Массовизация высшего образования приводит и к большой дифференциации вузов. Около 50 вузов развиваются как исследовательские университеты, позиционируют себя как часть глобального научно-образовательного сообщества. Часть отраслевых вузов сохраняет жесткую привязку к конкретным секторам экономики. Часть — формирует широкие компетенции высокого уровня, позволяющие выпускникам гибко реагировать на запросы рынка труда.
— Можно ли остановить массовизацию высшего образования?
— Трудно себе представить, как запихать фарш обратно в мясорубку. Мировой опыт показывает, что невозможно отменить социальную норму. Если люди стремятся получить высшее образование, то они его получат. Однажды встав на путь расширения доступа, система может сокращаться только при больших социально-экономических и политических потрясениях общества. Например, из постсоветских стран целенаправленное сокращение сектора предприняли только Туркменистан и Узбекистан, даже на общемировом фоне — это одно из немногих исключений.
Глобальные тенденции, такие как автоматизация производства и диджитализация экономики, ведут к сокращению потребности в работниках средней квалификации. Таким образом, происходит поляризация потребностей рынка труда — сохраняется спрос на рабочую силу с минимальной квалификацией и в то же время остается необходимость в «мыслителях», имеющих очень высокий уровень подготовки. Вторая группа, в свою очередь, способна создавать более дорогой товар, и таким образом более перспективным является подготовка работников с более высоким уровнем труда. В перспективе 20 лет ограничение высшего образования будет означать для страны не рост доли квалифицированных рабочих, как многие думают сегодня, а увеличение доли неквалифицированных.
— А какие последствия могут быть при сокращении численности людей с высшим образованием?
— Риски снижения «переобразованности» населения значительно больше рисков самой «переобразованности». Ограничение доступа к высшему образованию чревато снижением возможностей создания и распространения технологий и инноваций.
Люди хотят получать образование, чтобы повысить свою привлекательность на рынке труда. Уменьшение числа мест в высшем образовании снижает социальную мобильность. Если доступ ограничен, то университет становится уделом выходцев из семей с более богатыми и образованными родителями. Таким образом, увеличивается неравенство населения по доходам. Целенаправленное сокращение возможностей получения образования, востребованных у населения, может вести к социальной напряженности.
— Но расширение доступности образования неизбежно приведет к падению его качества. Разве не так?
— В СССР высшее образование получали 15–20% населения, понятно, что это были в основном отличники. Если сегодня его получают 75% — не надо жаловаться, что среди них есть много троечников. В вузы начинают приходить студенты с таким уровнем подготовки, который был бы недостаточен для ПТУ 25 лет назад. Трагедии в этом нет — есть необходимость выстроить такую структуру предложения программ высшего образования, которая отвечала бы новому спросу.

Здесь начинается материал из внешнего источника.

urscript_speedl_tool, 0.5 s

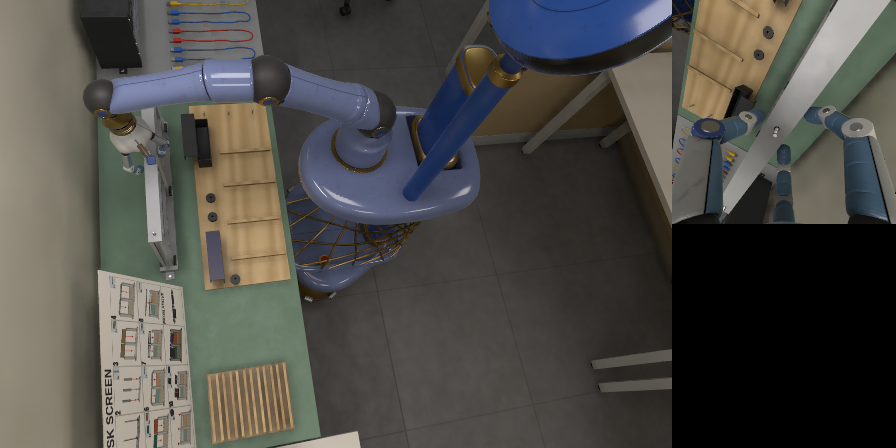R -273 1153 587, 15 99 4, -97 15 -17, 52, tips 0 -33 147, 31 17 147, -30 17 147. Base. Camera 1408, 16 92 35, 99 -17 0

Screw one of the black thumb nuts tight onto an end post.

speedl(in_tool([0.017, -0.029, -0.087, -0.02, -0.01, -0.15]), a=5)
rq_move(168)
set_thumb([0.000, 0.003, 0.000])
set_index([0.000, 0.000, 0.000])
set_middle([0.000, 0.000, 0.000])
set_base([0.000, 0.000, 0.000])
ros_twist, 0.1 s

Отличники ведь никуда не пропали. И для них должно быть два сегмента: для самых креативных — исследовательские университеты, для тех, кто уверенно справляется со школьной программой, — места в вузах, которые готовят высококвалифицированных профессионалов. Для выпускников школ и колледжей с уверенными знаниями, для тех, кто выбрал профессиональную траекторию, — программы профессионального и практикоориентированного высшего образования. Для тех, кто не очень хорошо успевал в школе, — общее высшее образование, программы «второго шанса», дающие им возможность найти свое место в жизни.

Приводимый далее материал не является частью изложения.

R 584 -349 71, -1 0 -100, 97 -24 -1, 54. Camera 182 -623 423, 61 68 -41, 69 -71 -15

Главное — система образования должна оставаться открытой для повторного входа, для получения нужных знаний, нужной квалификации в любой момент жизни. Система высшего образования должна быть орудием социальной стабилизации общества, социального перемешивания, если хотите. Нельзя кого-то объявлять непригодным для дальнейшего обучения — формально или фактически. Ведь образование — важнейшее социальное благо сегодняшнего человека, его билет в будущее.